BACKGROUND: Efsubaglutide Alfa is a novel long-acting glucagon-like peptide-1 receptor agonist developed to promote weight loss and improve metabolic outcomes. This Phase 2a trial evaluated its efficacy, tolerability, safety, and pharmacokinetics (PK) in overweight and obese individuals unresponsive to lifestyle interventions.
METHODS: In this multicenter, randomized, double-blind, placebo-controlled, multiple-ascending dose study, 50 participants were randomized (8:2) across five dose cohorts (5, 7.5, 10, 15, and 20 mg) or placebo. Participants received once-weekly subcutaneous injections of Efsubaglutide Alfa or placebo, with individualized dose escalation every 2 weeks, followed by 4 weeks at target doses. Primary endpoints were percentage change in body weight from baseline and the proportion achieving ≥5% weight loss. Secondary endpoints included changes in body composition and a metabolic composite index (BMI, waist circumference, blood pressure, lipid profiles). Tolerability, safety, immunogenicity, and PK were assessed.
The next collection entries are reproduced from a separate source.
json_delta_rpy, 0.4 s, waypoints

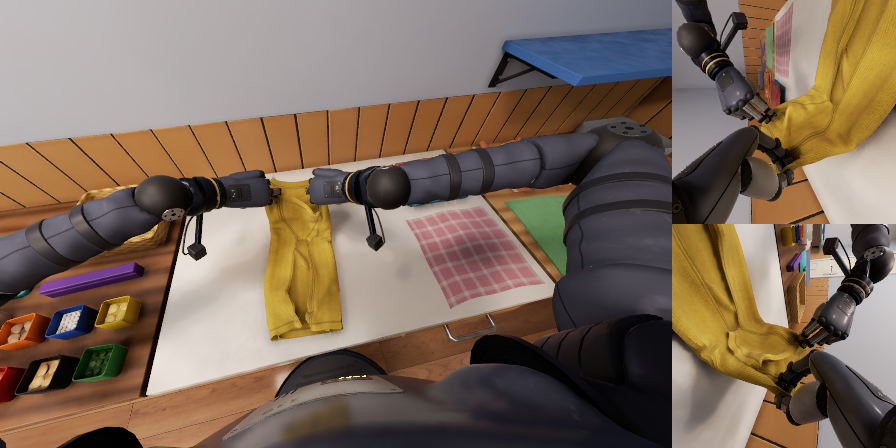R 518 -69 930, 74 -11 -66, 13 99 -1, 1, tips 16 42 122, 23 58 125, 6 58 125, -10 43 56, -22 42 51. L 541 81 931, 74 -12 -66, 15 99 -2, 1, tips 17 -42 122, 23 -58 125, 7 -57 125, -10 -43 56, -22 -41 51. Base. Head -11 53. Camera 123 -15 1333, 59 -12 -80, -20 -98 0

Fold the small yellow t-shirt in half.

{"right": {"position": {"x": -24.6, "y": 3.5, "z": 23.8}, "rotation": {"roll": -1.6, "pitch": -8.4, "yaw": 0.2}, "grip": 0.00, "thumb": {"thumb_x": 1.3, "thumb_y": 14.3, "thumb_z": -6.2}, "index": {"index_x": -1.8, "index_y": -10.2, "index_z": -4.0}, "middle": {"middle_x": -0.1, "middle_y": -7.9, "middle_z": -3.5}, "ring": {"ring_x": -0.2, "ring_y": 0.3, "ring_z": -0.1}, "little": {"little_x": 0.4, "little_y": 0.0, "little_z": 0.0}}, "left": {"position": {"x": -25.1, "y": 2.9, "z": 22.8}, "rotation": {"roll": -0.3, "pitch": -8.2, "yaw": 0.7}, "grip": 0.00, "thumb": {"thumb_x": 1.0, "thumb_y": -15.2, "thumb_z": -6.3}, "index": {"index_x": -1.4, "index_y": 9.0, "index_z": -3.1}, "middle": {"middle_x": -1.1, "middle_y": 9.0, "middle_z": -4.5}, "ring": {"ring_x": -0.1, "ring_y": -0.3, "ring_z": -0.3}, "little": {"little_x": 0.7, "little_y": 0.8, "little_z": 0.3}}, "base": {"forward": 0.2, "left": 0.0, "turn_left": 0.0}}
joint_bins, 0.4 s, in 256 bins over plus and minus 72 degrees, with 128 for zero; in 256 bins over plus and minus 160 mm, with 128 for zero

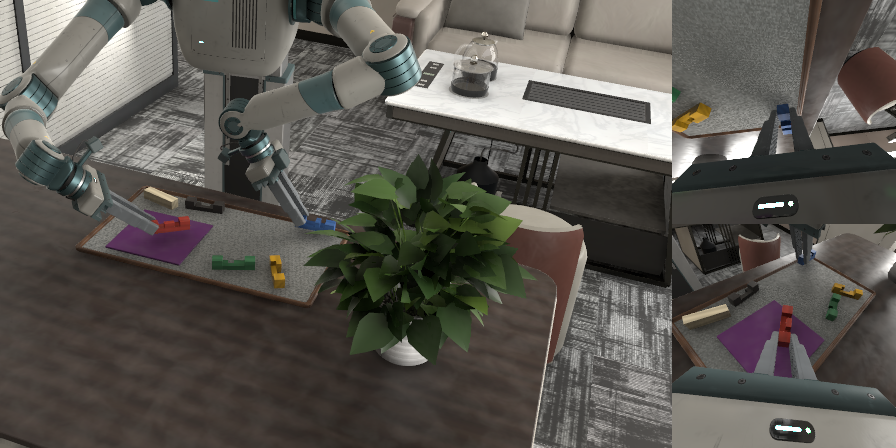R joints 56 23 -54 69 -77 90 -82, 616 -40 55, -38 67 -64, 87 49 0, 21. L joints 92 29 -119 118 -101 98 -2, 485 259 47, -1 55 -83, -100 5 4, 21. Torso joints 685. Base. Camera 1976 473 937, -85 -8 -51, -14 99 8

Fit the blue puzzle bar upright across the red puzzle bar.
FINDINGS: Between 25 April 2024 and 18 November 2024, 50 individuals were randomly assigned. Mean baseline characteristics included age 36.3 years, bodyweight 92.9 kg, and BMI 33.0 kg/m. Efsubaglutide Alfa produced a mean weight reduction of 7.16% (95% CI: -8.08 to -6.24) versus 0.86% with placebo. Overall, 82.5% of Efsubaglutide-treated participants achieved ≥5% weight loss (vs. 0% placebo). Fat mass decreased by 4.47 kg, and lean mass also declined by 2.00 kg from baseline; however, the lean-to-fat mass ratio improved by 19.73 percentage points. BMI, waist circumference, and systolic blood pressure significantly decreased. Gastrointestinal adverse events were the most common, mostly mild to moderate, occurring primarily during dose escalation. No treatment-related serious adverse events occurred. Efsubaglutide Alfa showed dose-proportional PK. 2
INTERPRETATION: Efsubaglutide Alfa demonstrated significant weight-loss efficacy, metabolic improvements, and a preferable tolerability and safety profile, supporting further clinical development for obesity and related metabolic disorders.